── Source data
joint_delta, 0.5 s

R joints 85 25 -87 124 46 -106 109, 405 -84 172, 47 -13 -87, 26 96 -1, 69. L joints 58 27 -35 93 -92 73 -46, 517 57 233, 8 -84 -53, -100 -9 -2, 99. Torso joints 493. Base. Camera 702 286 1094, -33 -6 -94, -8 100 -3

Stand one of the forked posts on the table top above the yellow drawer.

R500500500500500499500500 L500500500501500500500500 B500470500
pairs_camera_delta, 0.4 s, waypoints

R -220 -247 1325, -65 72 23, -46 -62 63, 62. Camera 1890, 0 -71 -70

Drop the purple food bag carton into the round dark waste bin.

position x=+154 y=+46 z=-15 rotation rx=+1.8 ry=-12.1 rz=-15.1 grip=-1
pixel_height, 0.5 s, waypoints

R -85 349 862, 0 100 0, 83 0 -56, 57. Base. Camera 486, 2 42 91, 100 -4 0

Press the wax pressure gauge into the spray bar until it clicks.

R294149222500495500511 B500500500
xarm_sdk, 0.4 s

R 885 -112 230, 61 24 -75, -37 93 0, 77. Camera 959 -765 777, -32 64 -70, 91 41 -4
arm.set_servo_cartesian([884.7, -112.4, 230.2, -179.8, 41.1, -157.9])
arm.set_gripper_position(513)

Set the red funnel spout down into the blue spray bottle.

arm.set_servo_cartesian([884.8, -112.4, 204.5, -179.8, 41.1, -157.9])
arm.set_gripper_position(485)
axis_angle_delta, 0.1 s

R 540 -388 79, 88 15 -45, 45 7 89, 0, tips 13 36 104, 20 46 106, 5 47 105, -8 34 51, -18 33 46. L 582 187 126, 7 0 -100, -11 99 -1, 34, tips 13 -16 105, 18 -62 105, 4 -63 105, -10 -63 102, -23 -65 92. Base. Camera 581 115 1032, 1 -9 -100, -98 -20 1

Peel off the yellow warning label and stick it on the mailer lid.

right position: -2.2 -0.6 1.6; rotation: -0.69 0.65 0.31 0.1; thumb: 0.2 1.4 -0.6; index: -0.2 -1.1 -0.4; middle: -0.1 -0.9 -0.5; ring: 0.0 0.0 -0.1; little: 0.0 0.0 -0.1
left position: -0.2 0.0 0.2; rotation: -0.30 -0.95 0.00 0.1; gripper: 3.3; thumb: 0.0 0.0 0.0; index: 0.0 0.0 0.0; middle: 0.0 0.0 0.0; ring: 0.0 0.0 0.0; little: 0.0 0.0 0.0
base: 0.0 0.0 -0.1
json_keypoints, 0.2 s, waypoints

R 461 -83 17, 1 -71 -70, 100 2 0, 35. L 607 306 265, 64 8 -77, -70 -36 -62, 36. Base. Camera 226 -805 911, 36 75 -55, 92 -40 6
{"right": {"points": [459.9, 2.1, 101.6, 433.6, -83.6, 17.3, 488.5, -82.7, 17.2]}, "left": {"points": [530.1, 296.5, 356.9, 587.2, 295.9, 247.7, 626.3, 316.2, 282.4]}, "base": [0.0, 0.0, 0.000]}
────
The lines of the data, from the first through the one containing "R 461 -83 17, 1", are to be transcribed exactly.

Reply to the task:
joint_delta, 0.5 s

R joints 85 25 -87 124 46 -106 109, 405 -84 172, 47 -13 -87, 26 96 -1, 69. L joints 58 27 -35 93 -92 73 -46, 517 57 233, 8 -84 -53, -100 -9 -2, 99. Torso joints 493. Base. Camera 702 286 1094, -33 -6 -94, -8 100 -3

Stand one of the forked posts on the table top above the yellow drawer.

R500500500500500499500500 L500500500501500500500500 B500470500
pairs_camera_delta, 0.4 s, waypoints

R -220 -247 1325, -65 72 23, -46 -62 63, 62. Camera 1890, 0 -71 -70

Drop the purple food bag carton into the round dark waste bin.

position x=+154 y=+46 z=-15 rotation rx=+1.8 ry=-12.1 rz=-15.1 grip=-1
pixel_height, 0.5 s, waypoints

R -85 349 862, 0 100 0, 83 0 -56, 57. Base. Camera 486, 2 42 91, 100 -4 0

Press the wax pressure gauge into the spray bar until it clicks.

R294149222500495500511 B500500500
xarm_sdk, 0.4 s

R 885 -112 230, 61 24 -75, -37 93 0, 77. Camera 959 -765 777, -32 64 -70, 91 41 -4
arm.set_servo_cartesian([884.7, -112.4, 230.2, -179.8, 41.1, -157.9])
arm.set_gripper_position(513)

Set the red funnel spout down into the blue spray bottle.

arm.set_servo_cartesian([884.8, -112.4, 204.5, -179.8, 41.1, -157.9])
arm.set_gripper_position(485)
axis_angle_delta, 0.1 s

R 540 -388 79, 88 15 -45, 45 7 89, 0, tips 13 36 104, 20 46 106, 5 47 105, -8 34 51, -18 33 46. L 582 187 126, 7 0 -100, -11 99 -1, 34, tips 13 -16 105, 18 -62 105, 4 -63 105, -10 -63 102, -23 -65 92. Base. Camera 581 115 1032, 1 -9 -100, -98 -20 1

Peel off the yellow warning label and stick it on the mailer lid.

right position: -2.2 -0.6 1.6; rotation: -0.69 0.65 0.31 0.1; thumb: 0.2 1.4 -0.6; index: -0.2 -1.1 -0.4; middle: -0.1 -0.9 -0.5; ring: 0.0 0.0 -0.1; little: 0.0 0.0 -0.1
left position: -0.2 0.0 0.2; rotation: -0.30 -0.95 0.00 0.1; gripper: 3.3; thumb: 0.0 0.0 0.0; index: 0.0 0.0 0.0; middle: 0.0 0.0 0.0; ring: 0.0 0.0 0.0; little: 0.0 0.0 0.0
base: 0.0 0.0 -0.1
json_keypoints, 0.2 s, waypoints

R 461 -83 17, 1 -71 -70, 100 2 0, 35. L 607 306 265, 64 8 -77, -70 -36 -62, 36. Base. Camera 226 -805 911, 36 75 -55, 92 -40 6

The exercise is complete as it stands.